Geiger Helmut Zehetner will sich nicht festlegen, ob es für ihn in den letzten 35 Jahren das eine "beste Neujahrskonzert" gab – oder ob er gar einen Lieblingsdirigenten vor sich hatte. Zu verschieden seien die einzelnen Persönlichkeiten und jeder habe, so Zehetner, "auf seine Art etwas Faszinierendes." Ein besonderes Highlights sei gewesen, als Carlos Kleiber 1989 den Taktstock schwang: "Das hatte eine Sensibilität, die mit ihm ganz intensiv verwoben war." Aber auch unter Zubin Mehta habe es Konzerte gegeben, die die Energie der Tanzmusik unglaublich stark ausgedrückt hätten.
Gustavo Dudamel | Bildquelle: Harald Hoffmann Dass sich die Star-Dirigenten nun jährlich abwechseln, hat sicherlich zusätzlich zur Internationalisierung des Neujahrskonzerts in den letzten Jahrzehnten beigetragen. Das lässt sich unschwer an dessen Medienwirksamkeit ablesen: Noch bis in die frühen 1990er-Jahre wurde vom Fernsehen nur der zweite Teil des Konzerts übertragen. Heute gibt es für die etwa 50 Millionen Zuschauer aus 92 Ländern die volle Packung – mit teils ausuferndem Vorprogramm.
Der in Venezuela geborene, erst 35-jährige Maestro Gustavo Dudamel war am 1. Januar 2017 der bislang jüngste Dirigent in der Geschichte des Neujahrskonzerts. Geiger Helmut Zehetner stellt amüsiert fest, dass Dudamel just in dem Jahr geboren wurde, in dem er sein erstes Neujahrskonzert spielte.

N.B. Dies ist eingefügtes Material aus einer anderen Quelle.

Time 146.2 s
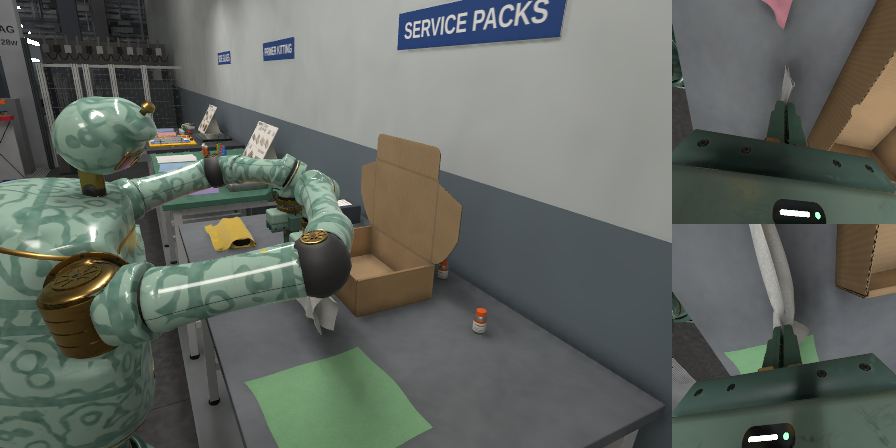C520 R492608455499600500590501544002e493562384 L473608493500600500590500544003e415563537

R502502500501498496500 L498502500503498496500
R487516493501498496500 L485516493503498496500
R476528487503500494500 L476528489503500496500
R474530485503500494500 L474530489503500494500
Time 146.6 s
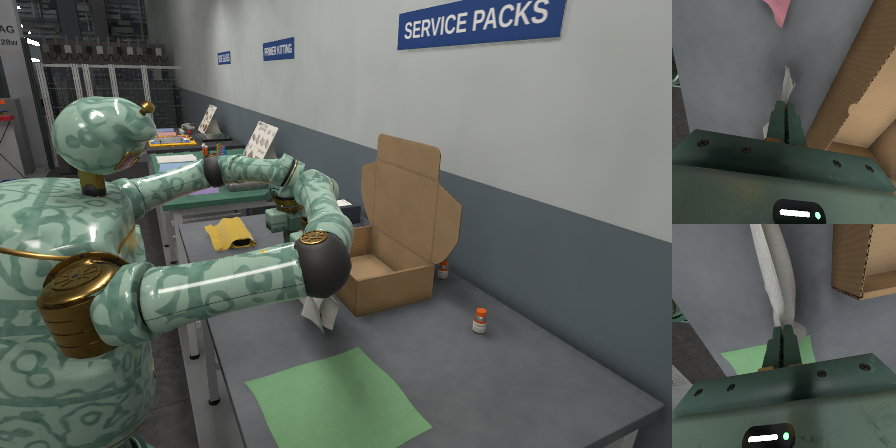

Seit 1959 wird das Neujahrskonzert vom ORF live in alle Welt übertragen – heuer in über 90 Länder, und 50 Millionen Fernsehzuschauer sind an den Bildschirmen mit dabei. Weltweit schließen sich jedes Jahr mehr als 300 Radiostationen dem musikalischen Neujahrsgruß an. Die Fernsehübertragung untermalen teilweise thematisch zugehörige Bilder oder live getanzte Balletteinlagen aus dem Schloss Schönbrunn. 2008 wurde sogar erstmals live im Goldenen Saal getanzt. Die Philharmoniker treten 2017 anlässlich ihres 175-jährigen Jubiläums beim Neujahrskonzert in neuer Konzertkleidung auf, die von Vivienne Westwood und Andreas Kronthaler entworfen wurde.